Identifying brain regions activated by KET
We further employed quantitative methods to identify the brain regions activated by KET across the entire brain. Our findings concur with previous studies, numerous cortical regions associated with somatosensory, auditory, visual, and movement were activated (Figure 4A and C, Supplementary Figure 1, Supplementary Table 2). Additionally, we identified several innovative observations that enrich the current understanding in this field. To provide a clearer overview of our findings, we categorized the activated brain areas based on their functions: (1) Arousal: Several nuclei associated with arousal were activated,includingtheprelimbicarea(PL),infralimbiccortex(ILA), paraventricular nucleus of the thalamus (PVT), sublaterodorsal nucleus (SLD), and dorsal raphe (DR).
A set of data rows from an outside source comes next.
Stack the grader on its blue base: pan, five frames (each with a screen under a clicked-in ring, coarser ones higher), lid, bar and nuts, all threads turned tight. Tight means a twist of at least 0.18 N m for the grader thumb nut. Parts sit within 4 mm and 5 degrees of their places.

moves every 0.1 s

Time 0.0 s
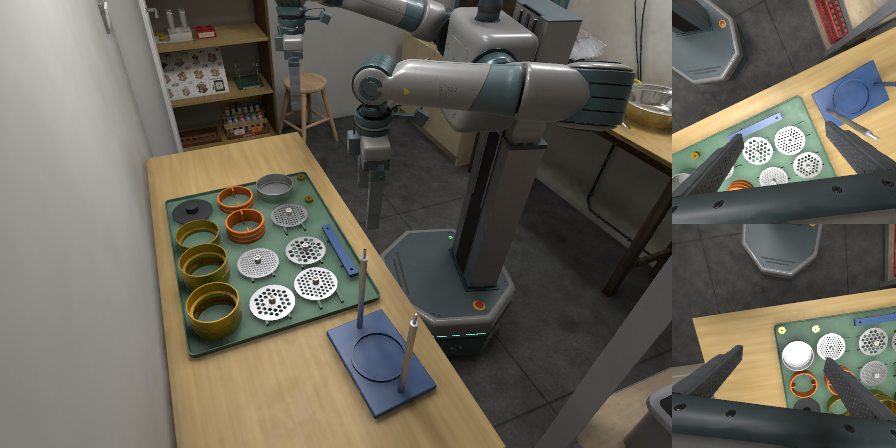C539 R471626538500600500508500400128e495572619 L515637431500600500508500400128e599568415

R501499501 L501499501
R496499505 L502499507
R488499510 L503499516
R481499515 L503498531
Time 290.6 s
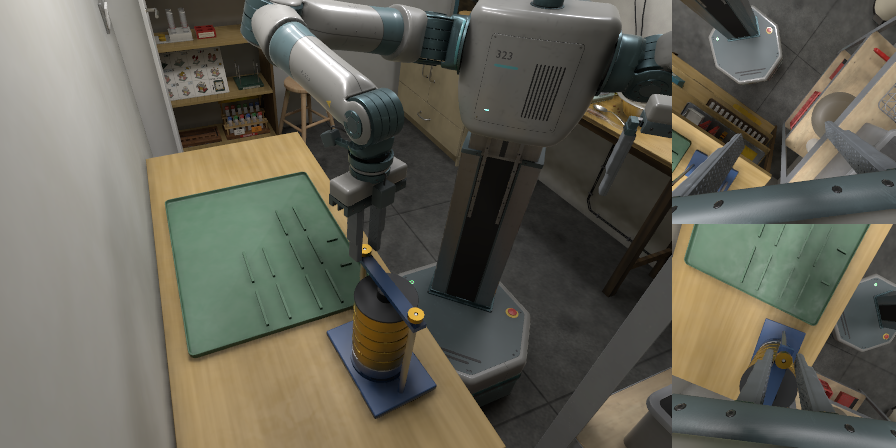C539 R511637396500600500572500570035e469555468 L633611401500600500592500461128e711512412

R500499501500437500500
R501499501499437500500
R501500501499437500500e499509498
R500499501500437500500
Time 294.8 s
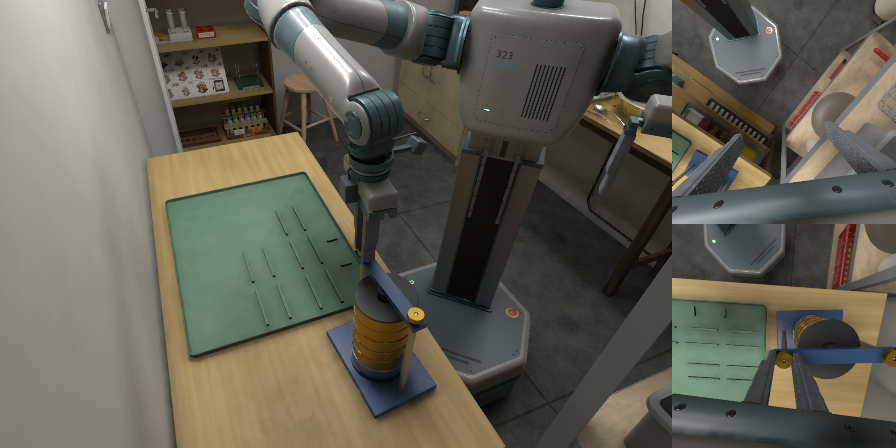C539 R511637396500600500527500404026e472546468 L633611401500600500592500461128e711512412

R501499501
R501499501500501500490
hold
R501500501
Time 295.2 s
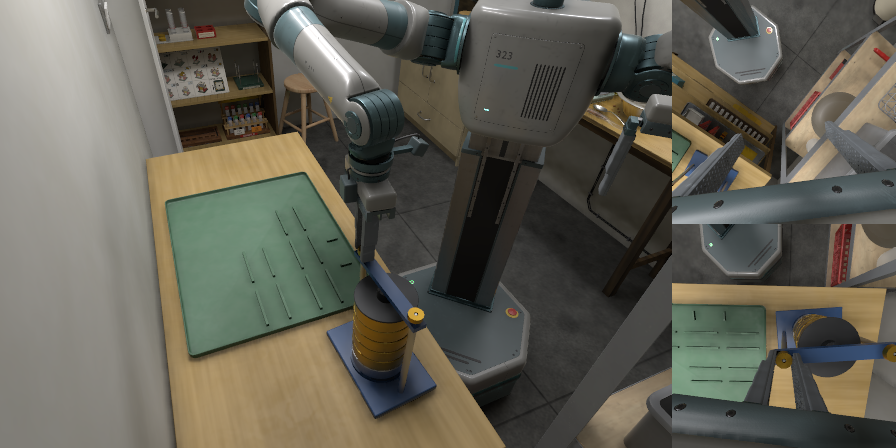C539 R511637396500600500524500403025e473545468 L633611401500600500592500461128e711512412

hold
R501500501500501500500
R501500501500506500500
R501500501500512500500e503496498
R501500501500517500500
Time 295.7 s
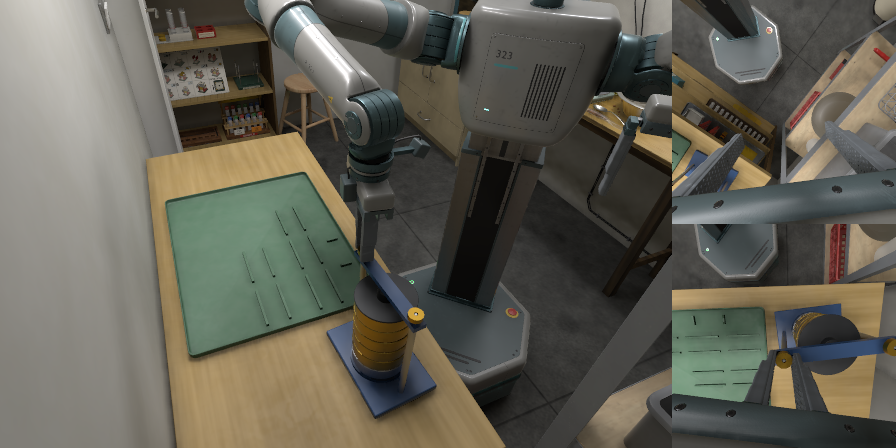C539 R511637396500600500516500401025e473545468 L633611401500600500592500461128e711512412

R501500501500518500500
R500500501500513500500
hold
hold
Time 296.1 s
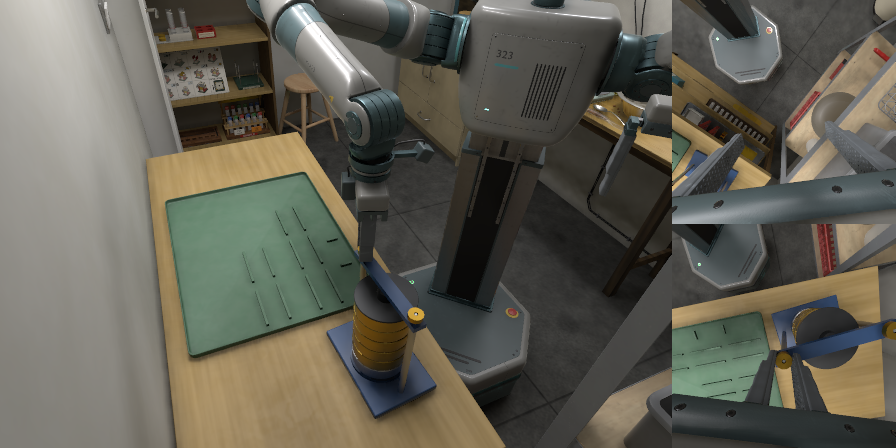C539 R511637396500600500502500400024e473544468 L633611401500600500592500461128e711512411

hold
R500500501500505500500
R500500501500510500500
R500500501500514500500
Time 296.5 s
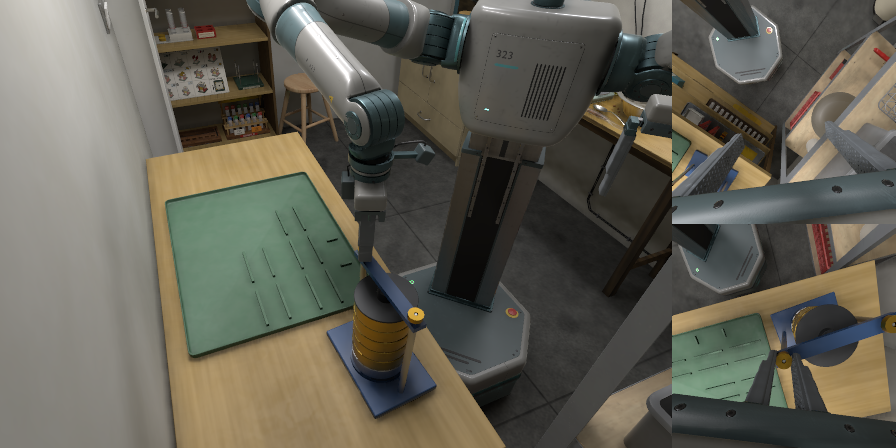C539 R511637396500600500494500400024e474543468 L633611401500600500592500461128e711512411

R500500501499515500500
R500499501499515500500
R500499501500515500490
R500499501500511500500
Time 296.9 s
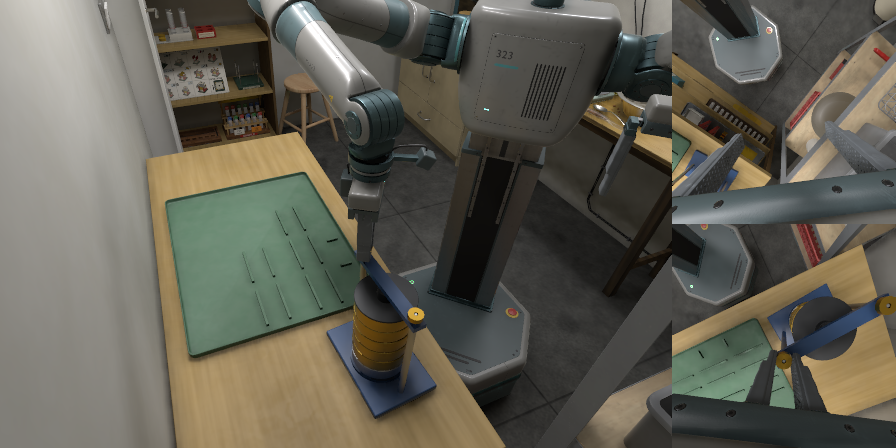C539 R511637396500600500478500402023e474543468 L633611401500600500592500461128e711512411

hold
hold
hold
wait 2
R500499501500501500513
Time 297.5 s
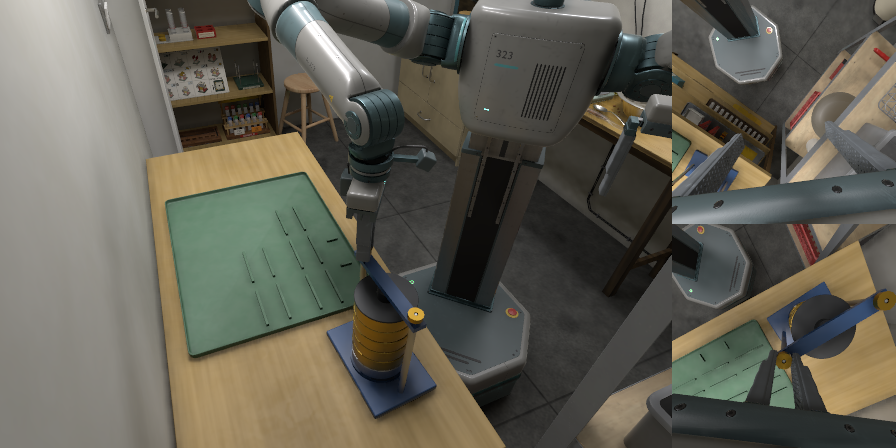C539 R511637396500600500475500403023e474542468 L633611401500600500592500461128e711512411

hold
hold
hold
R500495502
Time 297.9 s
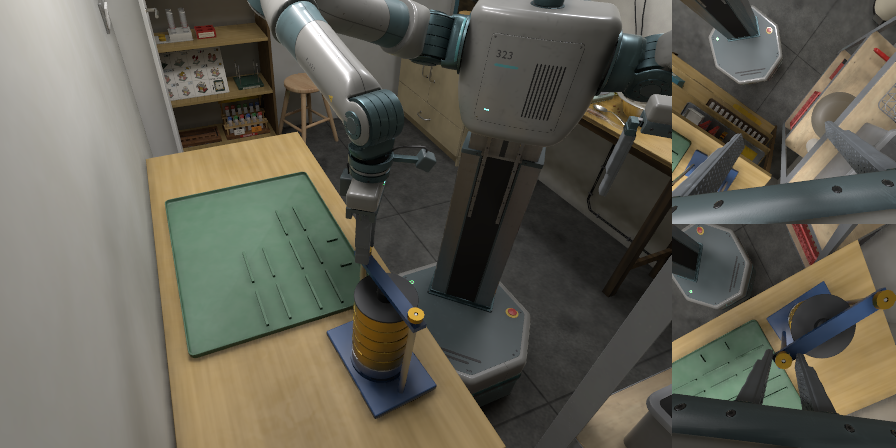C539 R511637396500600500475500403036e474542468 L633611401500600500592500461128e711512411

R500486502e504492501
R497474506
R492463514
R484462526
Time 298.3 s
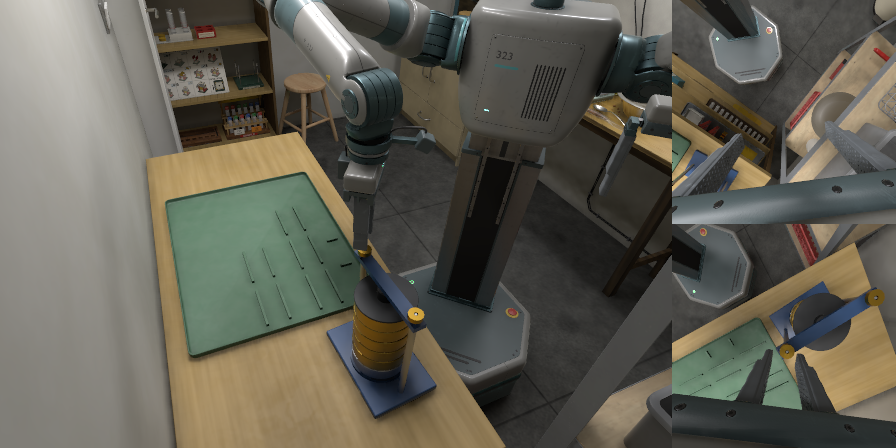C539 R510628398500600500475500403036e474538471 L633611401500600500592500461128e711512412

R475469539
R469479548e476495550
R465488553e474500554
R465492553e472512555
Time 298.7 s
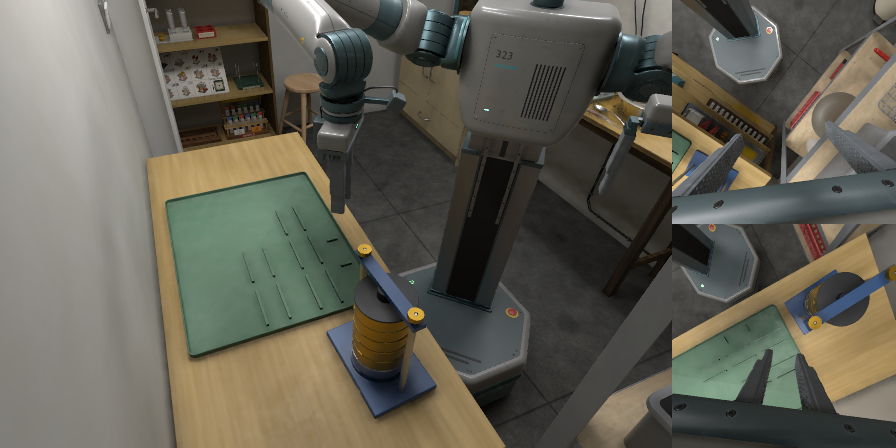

Prior evidence indicates that the PL/ILA and PVT regions play a role in regulating sleep and arousal in both cortical and subcortical areas [20]. The SLD has been reported to stabilize REM sleep, while dopaminergic neurons in the DR are involved in sleep-wake regulation [21, 22]. (2) Pain modulation, KET significantly activated pain-related areas such as the anterior cingulate cortex (ACA) in the cortex [23], the anterior pretectal nucleus (APN) in the thalamus, which is known to be involved in managing chronic pain [24], and the anterior periaqueductal gray (PAG) region and medial prefrontal cortex (mPFC), both part of the endogenous pain inhibitory pathway [25, 26],. Additionally, the activation of the locus coeruleus (LC) in the midbrain may contribute to KET’s analgesic effects [27]. (3) Neuroendocrine regulation: The paraventricular hypothalamic nucleus (PVH) and supraoptic nucleus (SON), which are neuroendocrine-related regions, were also activated [18, 28]. (4) Movement: Subcortical nuclei associated with movement, such as the subthalamic nucleus (STN) and nucleus incertus (NI), were prominently activated by KET administration [29, 30]. (5) Connectivity: We observed significant activation of the nucleus reunions (Re) located in the thalamus, which receives substantial afferent input from limbic structures and serves as a connector linking the hippocampus to the medial prefrontal cortex [31]. In summary, our study identified extensive activation of cortical and subcortical nuclei during KET anesthesia, encompassing regions related to arousal, pain modulation, neuroendocrine regulation, movement, and connectivity.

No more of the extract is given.